Os que se agarram à liberdade individual como esteio inviolável sentem-se cercados. Protestam. Recusam a vacina e outras medidas que cerceiem a sua liberdade (novos confinamentos; apresentação obrigatória de certificados de vacinação ou de testes negativos à COVID-19). Alguns, mais radicais, tecem extrapolações rasantes a teorias conspirativas: é o Estado a mostrar um músculo incompatível com a democracia liberal (nos Estados que o são). Em resposta, os governos esgrimem uma nova TINA (“there is no alternative”): se estas medidas excecionais não forem adotadas, viveremos reféns do vírus, a pandemia não capitulará e mais mortes engrossarão as estatísticas. No meio do xadrez argumentativo, é mais difícil encontrar a bússola da liberdade. A liberdade individual está hipotecada? E, sendo-o, é defensável que as limitações se devem às exigências de contenção da pandemia?

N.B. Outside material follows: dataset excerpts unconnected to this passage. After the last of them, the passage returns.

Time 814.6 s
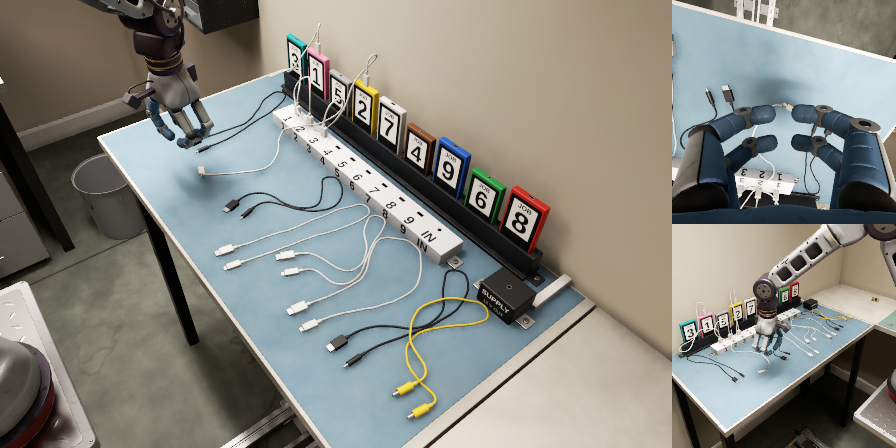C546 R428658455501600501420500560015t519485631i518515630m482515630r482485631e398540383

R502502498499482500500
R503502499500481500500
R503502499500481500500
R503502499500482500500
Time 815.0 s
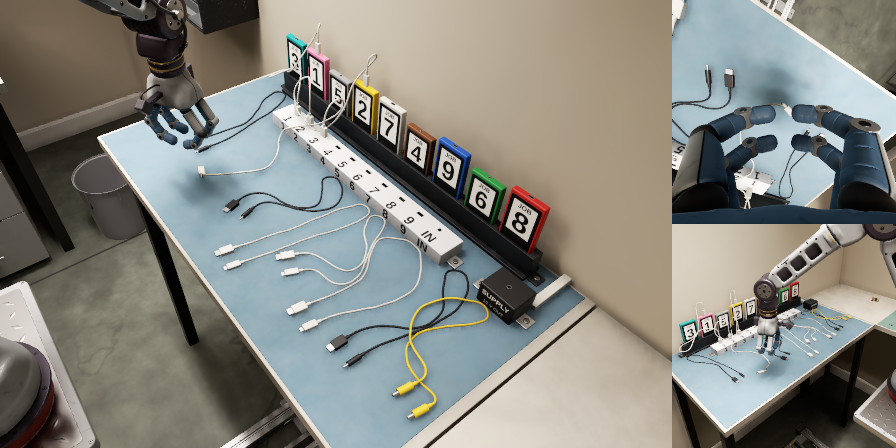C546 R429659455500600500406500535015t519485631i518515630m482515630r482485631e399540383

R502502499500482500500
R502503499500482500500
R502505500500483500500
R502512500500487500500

Estas são perguntas a que é difícil responder. É importante contextualizar: mesmo nas democracias liberais, não é de agora a adoção de medidas restritivas sempre que circunstâncias excecionais as convocam. O recurso a estas limitações tem de ser enquadrado pela Constituição. Ela define em que condições podem ser impostas restrições à liberdade individual através do estado de exceção. Para muitos, os requisitos de legitimidade das restrições à liberdade individual foram atendidos durante a pandemia. A emergência justificou a exceção. Esta legitimou a entorse temporária da liberdade individual. Em nome do bem comum. E se fomos passivos enquanto destinatários destas medidas? E se aceitámos, acriticamente, a justificação do estado de exceção? E se fomos, por via da passividade, cúmplices da limitação da liberdade individual?

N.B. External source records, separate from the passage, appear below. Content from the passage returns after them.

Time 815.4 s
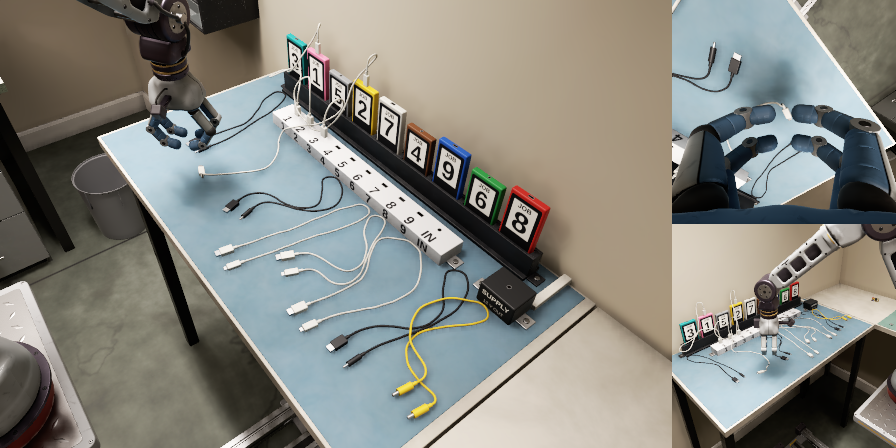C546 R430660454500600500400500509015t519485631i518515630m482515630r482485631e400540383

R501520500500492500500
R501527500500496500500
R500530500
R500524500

Que o leitor não tresleia estas interrogações. Elas são parte do método inquisitivo, tão caro à filosofia. A ausência de espírito interrogativo talvez seja a maior fenda na liberdade individual no percurso da pandemia até hoje. Deixar de colocar estas interrogações (que têm de começar como autointerrogações) não nos filia num sombrio movimento negacionista. É importante que esta delimitação de fronteiras fique bem estabelecida. Uma das provas de como somos levados a um estar acrítico é o acantonar imediato, num qualquer sector negacionista, dos que ousam erguer interrogações que desafiam o consenso imperativo. O raciocínio que me trouxe até aqui em momento algum se serviu do argumentário lunático dos negacionistas. Nem o fará daqui para diante. 

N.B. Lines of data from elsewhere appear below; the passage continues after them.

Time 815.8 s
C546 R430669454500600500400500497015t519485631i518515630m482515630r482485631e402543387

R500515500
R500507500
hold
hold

Este é o tempo certo para inquirir sobre o paradeiro da liberdade individual. Mais do que dantes, quando, no auge da pandemia, as limitações à liberdade eram mais visíveis. Atravessamos um tempo importante, pois as coisas tornam-se paradoxalmente mais baças. Os que se insurgem contra a vacinação obrigatória, ou contra outras medidas que restringem a sua liberdade, convocam a rebeldia por ajuizarem que a sua liberdade individual está a ceder aos caprichos dos mandantes. Temo que estejam a exagerar no diagnóstico. O exercício pedagógico que se impõe é inspecionar os fundamentos das democracias liberais e perquirir o significado da liberdade individual. Não o significado teórico, mas o que se traduz na prática corrente. Sem que este exercício corresponda à legitimação das limitações que a prática banalizou.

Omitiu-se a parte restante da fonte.